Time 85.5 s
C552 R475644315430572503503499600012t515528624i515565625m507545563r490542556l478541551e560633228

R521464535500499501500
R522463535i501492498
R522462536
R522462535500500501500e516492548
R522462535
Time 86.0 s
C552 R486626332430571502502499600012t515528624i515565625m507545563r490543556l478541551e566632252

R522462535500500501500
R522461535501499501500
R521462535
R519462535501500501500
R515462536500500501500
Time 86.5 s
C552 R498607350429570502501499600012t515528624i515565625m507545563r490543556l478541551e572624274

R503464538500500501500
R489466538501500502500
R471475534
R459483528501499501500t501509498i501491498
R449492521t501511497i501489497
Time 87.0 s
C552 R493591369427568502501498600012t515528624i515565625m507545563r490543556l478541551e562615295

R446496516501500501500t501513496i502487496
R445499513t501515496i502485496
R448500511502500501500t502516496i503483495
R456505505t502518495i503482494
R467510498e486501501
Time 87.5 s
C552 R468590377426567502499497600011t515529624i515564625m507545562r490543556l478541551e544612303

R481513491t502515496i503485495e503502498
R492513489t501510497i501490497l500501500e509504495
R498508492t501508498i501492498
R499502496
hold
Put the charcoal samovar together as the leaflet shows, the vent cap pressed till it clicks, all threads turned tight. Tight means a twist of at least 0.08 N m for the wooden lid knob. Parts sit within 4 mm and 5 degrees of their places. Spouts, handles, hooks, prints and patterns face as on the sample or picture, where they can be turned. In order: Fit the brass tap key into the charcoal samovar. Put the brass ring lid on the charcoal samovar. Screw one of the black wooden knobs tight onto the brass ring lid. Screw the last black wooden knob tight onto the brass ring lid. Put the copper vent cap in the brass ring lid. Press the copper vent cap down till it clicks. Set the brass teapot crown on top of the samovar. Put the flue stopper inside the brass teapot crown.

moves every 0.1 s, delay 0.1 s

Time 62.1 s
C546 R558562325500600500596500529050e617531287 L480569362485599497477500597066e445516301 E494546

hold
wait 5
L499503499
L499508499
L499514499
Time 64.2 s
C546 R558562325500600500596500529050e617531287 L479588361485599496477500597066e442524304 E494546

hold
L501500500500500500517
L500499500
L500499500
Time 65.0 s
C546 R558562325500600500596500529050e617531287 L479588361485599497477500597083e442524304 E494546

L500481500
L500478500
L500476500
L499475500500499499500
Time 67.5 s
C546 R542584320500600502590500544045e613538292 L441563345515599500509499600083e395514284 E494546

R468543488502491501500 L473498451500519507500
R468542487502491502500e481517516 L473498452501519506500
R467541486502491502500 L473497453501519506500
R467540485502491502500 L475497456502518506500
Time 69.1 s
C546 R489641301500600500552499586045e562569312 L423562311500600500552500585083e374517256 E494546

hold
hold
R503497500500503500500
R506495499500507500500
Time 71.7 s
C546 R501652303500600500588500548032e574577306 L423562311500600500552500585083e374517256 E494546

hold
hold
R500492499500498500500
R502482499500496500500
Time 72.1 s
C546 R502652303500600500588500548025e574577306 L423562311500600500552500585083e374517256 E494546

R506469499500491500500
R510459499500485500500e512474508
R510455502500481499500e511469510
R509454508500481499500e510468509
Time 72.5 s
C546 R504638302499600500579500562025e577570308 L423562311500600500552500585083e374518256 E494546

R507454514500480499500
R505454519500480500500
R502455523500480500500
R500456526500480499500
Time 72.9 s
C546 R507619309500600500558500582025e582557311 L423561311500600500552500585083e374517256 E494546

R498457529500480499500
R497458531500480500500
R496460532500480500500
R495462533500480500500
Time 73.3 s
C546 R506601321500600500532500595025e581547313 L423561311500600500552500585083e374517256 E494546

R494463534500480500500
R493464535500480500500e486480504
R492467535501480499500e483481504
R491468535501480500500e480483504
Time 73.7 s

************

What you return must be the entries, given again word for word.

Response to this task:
Time 85.5 s
C552 R475644315430572503503499600012t515528624i515565625m507545563r490542556l478541551e560633228

R521464535500499501500
R522463535i501492498
R522462536
R522462535500500501500e516492548
R522462535
Time 86.0 s
C552 R486626332430571502502499600012t515528624i515565625m507545563r490543556l478541551e566632252

R522462535500500501500
R522461535501499501500
R521462535
R519462535501500501500
R515462536500500501500
Time 86.5 s
C552 R498607350429570502501499600012t515528624i515565625m507545563r490543556l478541551e572624274

R503464538500500501500
R489466538501500502500
R471475534
R459483528501499501500t501509498i501491498
R449492521t501511497i501489497
Time 87.0 s
C552 R493591369427568502501498600012t515528624i515565625m507545563r490543556l478541551e562615295

R446496516501500501500t501513496i502487496
R445499513t501515496i502485496
R448500511502500501500t502516496i503483495
R456505505t502518495i503482494
R467510498e486501501
Time 87.5 s
C552 R468590377426567502499497600011t515529624i515564625m507545562r490543556l478541551e544612303

R481513491t502515496i503485495e503502498
R492513489t501510497i501490497l500501500e509504495
R498508492t501508498i501492498
R499502496
hold
Put the charcoal samovar together as the leaflet shows, the vent cap pressed till it clicks, all threads turned tight. Tight means a twist of at least 0.08 N m for the wooden lid knob. Parts sit within 4 mm and 5 degrees of their places. Spouts, handles, hooks, prints and patterns face as on the sample or picture, where they can be turned. In order: Fit the brass tap key into the charcoal samovar. Put the brass ring lid on the charcoal samovar. Screw one of the black wooden knobs tight onto the brass ring lid. Screw the last black wooden knob tight onto the brass ring lid. Put the copper vent cap in the brass ring lid. Press the copper vent cap down till it clicks. Set the brass teapot crown on top of the samovar. Put the flue stopper inside the brass teapot crown.

moves every 0.1 s, delay 0.1 s

Time 62.1 s
C546 R558562325500600500596500529050e617531287 L480569362485599497477500597066e445516301 E494546

hold
wait 5
L499503499
L499508499
L499514499
Time 64.2 s
C546 R558562325500600500596500529050e617531287 L479588361485599496477500597066e442524304 E494546

hold
L501500500500500500517
L500499500
L500499500
Time 65.0 s
C546 R558562325500600500596500529050e617531287 L479588361485599497477500597083e442524304 E494546

L500481500
L500478500
L500476500
L499475500500499499500
Time 67.5 s
C546 R542584320500600502590500544045e613538292 L441563345515599500509499600083e395514284 E494546

R468543488502491501500 L473498451500519507500
R468542487502491502500e481517516 L473498452501519506500
R467541486502491502500 L473497453501519506500
R467540485502491502500 L475497456502518506500
Time 69.1 s
C546 R489641301500600500552499586045e562569312 L423562311500600500552500585083e374517256 E494546

hold
hold
R503497500500503500500
R506495499500507500500
Time 71.7 s
C546 R501652303500600500588500548032e574577306 L423562311500600500552500585083e374517256 E494546

hold
hold
R500492499500498500500
R502482499500496500500
Time 72.1 s
C546 R502652303500600500588500548025e574577306 L423562311500600500552500585083e374517256 E494546

R506469499500491500500
R510459499500485500500e512474508
R510455502500481499500e511469510
R509454508500481499500e510468509
Time 72.5 s
C546 R504638302499600500579500562025e577570308 L423562311500600500552500585083e374518256 E494546

R507454514500480499500
R505454519500480500500
R502455523500480500500
R500456526500480499500
Time 72.9 s
C546 R507619309500600500558500582025e582557311 L423561311500600500552500585083e374517256 E494546

R498457529500480499500
R497458531500480500500
R496460532500480500500
R495462533500480500500
Time 73.3 s
C546 R506601321500600500532500595025e581547313 L423561311500600500552500585083e374517256 E494546

R494463534500480500500
R493464535500480500500e486480504
R492467535501480499500e483481504
R491468535501480500500e480483504
Time 73.7 s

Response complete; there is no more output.